她爬起来,冲到范雄身边朝他一顿乱捶,骂道:“范雄,你是神经病啊!你和人打架,怎么把人打死了?”
彪子过来拉住她,劝道:“嫂嫂,你莫着急,雄哥伤的很重呢……”
王思棋这才发现,范雄身下的青草已被血淌红。她鼻子一红,就要滴下泪来,强自忍住,先拿一根20年份的人参,放到范雄嘴边。
范雄忍着疼痛,将人参嚼下。又叫王思棋将浮屠砖捡回来,拿着在手里,开始疗伤。浮屠砖法力带动人参药性,将肾脏上淤血冲散,范雄感觉受伤之处不怎么痛了,在王思棋的搀扶下爬起来。
“两条人命在手,我也不知道怎么办了。大不了坐牢枪毙吧。”木已成舟,他索性放松心态。
“没事,你坐牢,我会给你送饭。”王思棋坚定地说。
彪子忽然插话:“不用坐牢,雄哥!青哥生前和我讲过,江湖中人,天天打打杀杀,死人是常有的事。他们家人不会报警的,警察一般也不管这些事。”
居然有这种规矩?王思棋和范雄都很惊异。霍兰因为集团中有个二流高手董事,对江湖规矩倒是有所耳闻。
不远处山坡上,两匹马忽然冲下来,很快到了jeep车旁。众人都来不及躲避。
“两位大妹子,要帮忙不?”一个牧民热情道。
王思棋认出他们就是之前放羊的那两位。“两位大哥,我没喊你们啊?你们搞错了吧。”
另一个牧民脖子上挂着望远镜,骑马绕jeep车转了一圈,笑着说:“这两个死人,我们能帮你们处理喽。埋下,一人一万。火化,一人五万。”
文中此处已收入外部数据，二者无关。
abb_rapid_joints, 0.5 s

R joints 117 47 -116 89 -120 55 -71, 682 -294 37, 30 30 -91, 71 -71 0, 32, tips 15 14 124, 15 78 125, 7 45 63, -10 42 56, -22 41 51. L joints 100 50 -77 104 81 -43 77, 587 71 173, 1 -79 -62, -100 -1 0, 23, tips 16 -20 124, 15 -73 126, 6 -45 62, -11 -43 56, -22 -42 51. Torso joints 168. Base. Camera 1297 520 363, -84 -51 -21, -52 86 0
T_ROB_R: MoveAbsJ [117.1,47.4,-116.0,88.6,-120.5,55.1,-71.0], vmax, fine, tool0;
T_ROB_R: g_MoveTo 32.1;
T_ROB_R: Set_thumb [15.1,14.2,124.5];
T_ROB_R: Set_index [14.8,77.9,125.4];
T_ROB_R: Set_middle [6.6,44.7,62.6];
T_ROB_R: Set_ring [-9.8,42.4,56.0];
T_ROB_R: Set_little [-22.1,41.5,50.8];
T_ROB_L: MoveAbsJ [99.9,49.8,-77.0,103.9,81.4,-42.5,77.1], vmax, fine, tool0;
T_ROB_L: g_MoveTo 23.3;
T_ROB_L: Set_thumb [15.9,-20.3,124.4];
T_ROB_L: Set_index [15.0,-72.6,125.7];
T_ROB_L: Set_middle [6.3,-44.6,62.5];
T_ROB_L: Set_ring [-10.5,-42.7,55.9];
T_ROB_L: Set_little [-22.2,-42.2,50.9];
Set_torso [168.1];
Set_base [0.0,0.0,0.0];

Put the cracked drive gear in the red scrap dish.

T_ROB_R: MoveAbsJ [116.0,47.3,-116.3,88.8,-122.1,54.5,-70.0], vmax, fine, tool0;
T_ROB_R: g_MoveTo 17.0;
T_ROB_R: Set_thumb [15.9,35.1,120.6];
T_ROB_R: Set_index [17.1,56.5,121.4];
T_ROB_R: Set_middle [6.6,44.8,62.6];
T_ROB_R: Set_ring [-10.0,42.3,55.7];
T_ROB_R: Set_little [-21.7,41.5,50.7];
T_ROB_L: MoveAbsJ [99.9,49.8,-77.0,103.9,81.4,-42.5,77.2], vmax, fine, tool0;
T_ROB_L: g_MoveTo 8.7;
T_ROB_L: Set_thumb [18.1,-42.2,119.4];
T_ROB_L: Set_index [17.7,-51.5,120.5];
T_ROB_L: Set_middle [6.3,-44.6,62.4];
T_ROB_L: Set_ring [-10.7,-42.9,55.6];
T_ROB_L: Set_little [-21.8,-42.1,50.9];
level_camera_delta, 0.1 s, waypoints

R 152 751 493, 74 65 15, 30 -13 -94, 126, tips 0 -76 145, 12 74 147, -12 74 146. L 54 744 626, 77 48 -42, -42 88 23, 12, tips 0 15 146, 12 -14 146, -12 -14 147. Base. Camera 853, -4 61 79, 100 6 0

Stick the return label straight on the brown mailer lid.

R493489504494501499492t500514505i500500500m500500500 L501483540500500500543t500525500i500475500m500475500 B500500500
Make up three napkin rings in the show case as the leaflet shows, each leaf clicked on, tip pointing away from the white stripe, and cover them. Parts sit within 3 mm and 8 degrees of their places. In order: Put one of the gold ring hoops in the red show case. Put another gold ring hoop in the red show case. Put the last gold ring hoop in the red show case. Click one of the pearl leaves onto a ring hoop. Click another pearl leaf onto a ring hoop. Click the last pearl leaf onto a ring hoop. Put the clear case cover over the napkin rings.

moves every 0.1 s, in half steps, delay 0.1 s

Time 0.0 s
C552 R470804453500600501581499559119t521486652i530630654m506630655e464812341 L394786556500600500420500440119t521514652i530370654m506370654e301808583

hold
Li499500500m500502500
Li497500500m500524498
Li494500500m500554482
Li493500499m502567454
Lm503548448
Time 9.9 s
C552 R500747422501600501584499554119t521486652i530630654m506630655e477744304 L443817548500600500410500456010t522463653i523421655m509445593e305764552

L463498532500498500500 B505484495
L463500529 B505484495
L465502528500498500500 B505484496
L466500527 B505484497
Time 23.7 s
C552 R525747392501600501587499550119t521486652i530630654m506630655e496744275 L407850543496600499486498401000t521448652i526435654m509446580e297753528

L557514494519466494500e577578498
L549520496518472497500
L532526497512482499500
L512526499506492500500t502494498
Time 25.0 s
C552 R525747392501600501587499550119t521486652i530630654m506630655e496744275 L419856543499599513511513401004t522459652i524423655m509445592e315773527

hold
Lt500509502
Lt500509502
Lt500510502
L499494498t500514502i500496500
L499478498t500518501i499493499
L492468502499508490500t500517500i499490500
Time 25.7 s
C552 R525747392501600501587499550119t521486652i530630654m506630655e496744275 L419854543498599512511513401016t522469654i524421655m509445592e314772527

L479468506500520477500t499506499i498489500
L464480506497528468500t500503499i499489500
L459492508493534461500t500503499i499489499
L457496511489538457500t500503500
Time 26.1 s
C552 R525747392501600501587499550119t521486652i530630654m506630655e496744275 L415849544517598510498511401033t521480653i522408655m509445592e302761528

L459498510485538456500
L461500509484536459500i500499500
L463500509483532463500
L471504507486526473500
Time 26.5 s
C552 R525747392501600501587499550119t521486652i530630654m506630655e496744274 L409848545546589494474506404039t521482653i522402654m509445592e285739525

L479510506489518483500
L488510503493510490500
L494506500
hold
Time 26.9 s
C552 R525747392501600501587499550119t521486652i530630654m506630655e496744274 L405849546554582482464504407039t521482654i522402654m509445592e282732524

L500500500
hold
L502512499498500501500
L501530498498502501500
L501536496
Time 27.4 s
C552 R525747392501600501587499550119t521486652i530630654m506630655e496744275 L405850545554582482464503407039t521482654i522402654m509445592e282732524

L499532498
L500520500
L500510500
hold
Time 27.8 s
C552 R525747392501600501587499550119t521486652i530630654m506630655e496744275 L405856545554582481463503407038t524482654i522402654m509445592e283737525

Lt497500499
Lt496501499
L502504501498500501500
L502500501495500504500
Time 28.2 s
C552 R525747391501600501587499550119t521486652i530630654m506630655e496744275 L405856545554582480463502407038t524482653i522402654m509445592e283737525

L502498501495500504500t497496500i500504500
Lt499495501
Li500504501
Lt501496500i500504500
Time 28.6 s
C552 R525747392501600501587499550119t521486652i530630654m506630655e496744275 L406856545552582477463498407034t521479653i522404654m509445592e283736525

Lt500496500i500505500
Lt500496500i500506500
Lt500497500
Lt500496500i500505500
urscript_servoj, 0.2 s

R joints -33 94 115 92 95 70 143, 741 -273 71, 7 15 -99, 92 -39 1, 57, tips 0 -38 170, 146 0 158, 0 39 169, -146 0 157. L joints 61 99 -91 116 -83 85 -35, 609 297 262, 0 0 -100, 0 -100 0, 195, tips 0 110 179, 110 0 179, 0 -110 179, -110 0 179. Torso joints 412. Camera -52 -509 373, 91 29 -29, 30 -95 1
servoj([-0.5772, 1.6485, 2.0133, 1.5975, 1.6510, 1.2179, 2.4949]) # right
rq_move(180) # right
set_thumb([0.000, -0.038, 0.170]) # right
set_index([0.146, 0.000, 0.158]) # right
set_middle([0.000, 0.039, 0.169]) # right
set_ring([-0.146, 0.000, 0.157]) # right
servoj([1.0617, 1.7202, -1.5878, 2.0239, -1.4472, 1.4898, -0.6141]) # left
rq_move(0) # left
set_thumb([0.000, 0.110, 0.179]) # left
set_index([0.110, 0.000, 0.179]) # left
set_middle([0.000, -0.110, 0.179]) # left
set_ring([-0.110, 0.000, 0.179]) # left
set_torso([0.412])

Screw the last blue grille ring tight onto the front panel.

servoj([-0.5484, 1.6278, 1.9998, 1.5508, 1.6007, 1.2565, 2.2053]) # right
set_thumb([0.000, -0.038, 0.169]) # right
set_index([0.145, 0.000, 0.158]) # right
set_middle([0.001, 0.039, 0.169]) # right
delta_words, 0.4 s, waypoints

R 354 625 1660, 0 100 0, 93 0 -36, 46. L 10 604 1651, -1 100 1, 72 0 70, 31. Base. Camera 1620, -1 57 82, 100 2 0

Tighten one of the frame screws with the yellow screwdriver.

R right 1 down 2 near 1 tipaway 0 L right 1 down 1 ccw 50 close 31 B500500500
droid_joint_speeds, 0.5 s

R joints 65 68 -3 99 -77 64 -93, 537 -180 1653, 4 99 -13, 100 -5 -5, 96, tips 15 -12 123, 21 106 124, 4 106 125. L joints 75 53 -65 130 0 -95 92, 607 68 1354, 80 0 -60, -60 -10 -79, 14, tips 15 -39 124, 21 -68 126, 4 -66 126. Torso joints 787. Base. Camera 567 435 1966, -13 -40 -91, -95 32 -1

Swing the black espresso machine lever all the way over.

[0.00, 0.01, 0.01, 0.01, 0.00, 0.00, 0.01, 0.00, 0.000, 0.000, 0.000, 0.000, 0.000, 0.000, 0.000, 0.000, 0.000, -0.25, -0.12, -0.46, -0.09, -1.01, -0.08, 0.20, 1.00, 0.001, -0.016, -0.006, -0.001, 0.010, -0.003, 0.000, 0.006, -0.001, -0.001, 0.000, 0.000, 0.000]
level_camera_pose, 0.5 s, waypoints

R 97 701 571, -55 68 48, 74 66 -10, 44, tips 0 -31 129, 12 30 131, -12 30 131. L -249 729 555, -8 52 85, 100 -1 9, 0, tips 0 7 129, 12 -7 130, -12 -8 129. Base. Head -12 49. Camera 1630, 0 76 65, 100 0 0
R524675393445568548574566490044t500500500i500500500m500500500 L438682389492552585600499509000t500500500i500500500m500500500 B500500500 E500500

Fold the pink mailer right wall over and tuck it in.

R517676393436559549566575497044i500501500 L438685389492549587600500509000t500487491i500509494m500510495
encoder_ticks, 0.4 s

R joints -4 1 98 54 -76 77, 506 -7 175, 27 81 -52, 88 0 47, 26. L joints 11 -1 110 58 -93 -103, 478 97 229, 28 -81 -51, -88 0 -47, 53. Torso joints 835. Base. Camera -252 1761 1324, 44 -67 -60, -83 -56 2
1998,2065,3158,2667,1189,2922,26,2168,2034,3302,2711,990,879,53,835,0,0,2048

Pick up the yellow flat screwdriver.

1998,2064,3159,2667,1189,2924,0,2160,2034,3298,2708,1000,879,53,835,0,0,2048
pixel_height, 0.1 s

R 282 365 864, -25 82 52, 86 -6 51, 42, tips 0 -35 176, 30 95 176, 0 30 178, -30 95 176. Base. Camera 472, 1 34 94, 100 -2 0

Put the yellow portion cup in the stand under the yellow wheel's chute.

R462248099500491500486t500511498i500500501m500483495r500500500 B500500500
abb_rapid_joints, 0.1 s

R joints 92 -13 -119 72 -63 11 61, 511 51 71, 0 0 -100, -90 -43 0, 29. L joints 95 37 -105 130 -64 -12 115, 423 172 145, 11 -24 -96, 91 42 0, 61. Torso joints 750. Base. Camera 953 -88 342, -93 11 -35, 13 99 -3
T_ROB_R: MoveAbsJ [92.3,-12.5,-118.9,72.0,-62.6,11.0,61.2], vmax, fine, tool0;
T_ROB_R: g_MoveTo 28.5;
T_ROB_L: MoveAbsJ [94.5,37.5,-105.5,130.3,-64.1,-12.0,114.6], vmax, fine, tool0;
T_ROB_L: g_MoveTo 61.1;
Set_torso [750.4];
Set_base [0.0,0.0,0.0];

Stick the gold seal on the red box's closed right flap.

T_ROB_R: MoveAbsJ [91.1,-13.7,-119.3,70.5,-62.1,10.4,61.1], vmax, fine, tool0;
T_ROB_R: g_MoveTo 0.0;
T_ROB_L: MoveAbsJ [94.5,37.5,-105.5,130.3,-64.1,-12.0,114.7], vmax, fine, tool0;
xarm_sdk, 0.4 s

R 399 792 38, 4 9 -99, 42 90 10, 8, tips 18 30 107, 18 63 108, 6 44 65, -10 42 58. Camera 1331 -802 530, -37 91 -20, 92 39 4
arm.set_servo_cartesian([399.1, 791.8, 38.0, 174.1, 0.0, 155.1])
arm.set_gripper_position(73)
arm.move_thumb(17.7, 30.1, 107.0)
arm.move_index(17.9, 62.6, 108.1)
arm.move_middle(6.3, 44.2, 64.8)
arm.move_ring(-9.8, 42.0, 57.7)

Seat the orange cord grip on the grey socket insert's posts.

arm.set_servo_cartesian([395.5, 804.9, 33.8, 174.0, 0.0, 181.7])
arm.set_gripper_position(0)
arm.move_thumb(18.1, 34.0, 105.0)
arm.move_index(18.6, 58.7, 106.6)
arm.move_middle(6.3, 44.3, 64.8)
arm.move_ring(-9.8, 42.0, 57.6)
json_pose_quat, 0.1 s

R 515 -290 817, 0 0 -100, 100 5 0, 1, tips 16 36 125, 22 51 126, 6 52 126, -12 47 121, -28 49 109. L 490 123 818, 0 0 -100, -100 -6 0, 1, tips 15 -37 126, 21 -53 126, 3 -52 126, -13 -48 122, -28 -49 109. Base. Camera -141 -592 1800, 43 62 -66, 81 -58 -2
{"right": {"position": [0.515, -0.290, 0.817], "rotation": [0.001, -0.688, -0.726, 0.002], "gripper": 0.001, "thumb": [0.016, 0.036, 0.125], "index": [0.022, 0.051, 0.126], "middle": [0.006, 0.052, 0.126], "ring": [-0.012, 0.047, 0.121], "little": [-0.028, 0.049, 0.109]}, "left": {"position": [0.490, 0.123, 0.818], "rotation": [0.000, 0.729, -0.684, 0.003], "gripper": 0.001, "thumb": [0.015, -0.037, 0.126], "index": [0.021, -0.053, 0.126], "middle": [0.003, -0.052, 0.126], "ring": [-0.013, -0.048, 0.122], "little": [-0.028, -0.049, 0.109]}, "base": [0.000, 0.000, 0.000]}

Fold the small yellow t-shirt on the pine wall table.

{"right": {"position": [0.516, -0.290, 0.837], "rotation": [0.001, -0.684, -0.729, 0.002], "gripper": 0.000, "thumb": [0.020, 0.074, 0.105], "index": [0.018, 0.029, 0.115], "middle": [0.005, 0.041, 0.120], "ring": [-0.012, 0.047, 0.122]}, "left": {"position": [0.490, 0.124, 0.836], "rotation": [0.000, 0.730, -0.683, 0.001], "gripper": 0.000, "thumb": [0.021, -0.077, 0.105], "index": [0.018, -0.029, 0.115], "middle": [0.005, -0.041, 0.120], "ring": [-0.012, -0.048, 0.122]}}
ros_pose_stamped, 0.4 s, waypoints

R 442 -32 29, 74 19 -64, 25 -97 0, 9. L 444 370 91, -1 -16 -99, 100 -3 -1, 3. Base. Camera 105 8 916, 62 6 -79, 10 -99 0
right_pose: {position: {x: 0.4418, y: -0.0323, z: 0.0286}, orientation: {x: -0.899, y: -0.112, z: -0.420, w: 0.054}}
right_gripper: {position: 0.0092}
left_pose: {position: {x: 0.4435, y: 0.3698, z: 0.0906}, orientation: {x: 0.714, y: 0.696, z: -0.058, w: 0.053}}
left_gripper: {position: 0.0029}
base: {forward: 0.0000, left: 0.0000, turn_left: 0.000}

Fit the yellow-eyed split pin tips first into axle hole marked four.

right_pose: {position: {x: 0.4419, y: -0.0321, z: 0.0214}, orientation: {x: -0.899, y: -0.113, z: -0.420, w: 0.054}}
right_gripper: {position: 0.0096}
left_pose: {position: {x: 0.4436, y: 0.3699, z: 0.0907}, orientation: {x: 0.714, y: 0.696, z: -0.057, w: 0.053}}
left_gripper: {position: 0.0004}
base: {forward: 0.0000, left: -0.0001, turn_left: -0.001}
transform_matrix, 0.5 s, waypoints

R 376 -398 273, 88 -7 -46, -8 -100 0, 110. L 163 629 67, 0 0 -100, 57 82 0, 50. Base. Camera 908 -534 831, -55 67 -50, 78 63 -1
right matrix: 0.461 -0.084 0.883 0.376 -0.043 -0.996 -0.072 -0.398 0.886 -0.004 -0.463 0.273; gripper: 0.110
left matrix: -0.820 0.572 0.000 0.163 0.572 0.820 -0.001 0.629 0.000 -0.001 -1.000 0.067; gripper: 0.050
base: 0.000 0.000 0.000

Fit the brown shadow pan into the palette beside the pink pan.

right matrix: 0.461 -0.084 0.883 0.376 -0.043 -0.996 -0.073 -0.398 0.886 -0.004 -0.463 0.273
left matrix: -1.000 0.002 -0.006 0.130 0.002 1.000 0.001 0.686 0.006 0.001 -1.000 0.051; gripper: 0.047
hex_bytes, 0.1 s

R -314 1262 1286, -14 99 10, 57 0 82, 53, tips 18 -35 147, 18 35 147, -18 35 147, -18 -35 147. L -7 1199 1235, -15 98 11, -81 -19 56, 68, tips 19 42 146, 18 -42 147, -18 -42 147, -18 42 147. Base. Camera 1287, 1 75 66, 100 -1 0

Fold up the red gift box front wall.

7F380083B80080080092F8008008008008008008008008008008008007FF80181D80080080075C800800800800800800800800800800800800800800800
“这也行啊?”王思棋又开了眼界,“那我要火化,没有痕迹,保险一点。”
范雄有点疑问:“你们能保证,绝对保密吗?”
“放心,大老爷们咋能说话不算话呢?”之前那个牧民说。
这个理由很充分。
范雄信了。
王思棋虽然将信将疑,却也不会省这个钱——现在她只想他们三个人快点回帝都,这一趟实在玩得太疯狂了!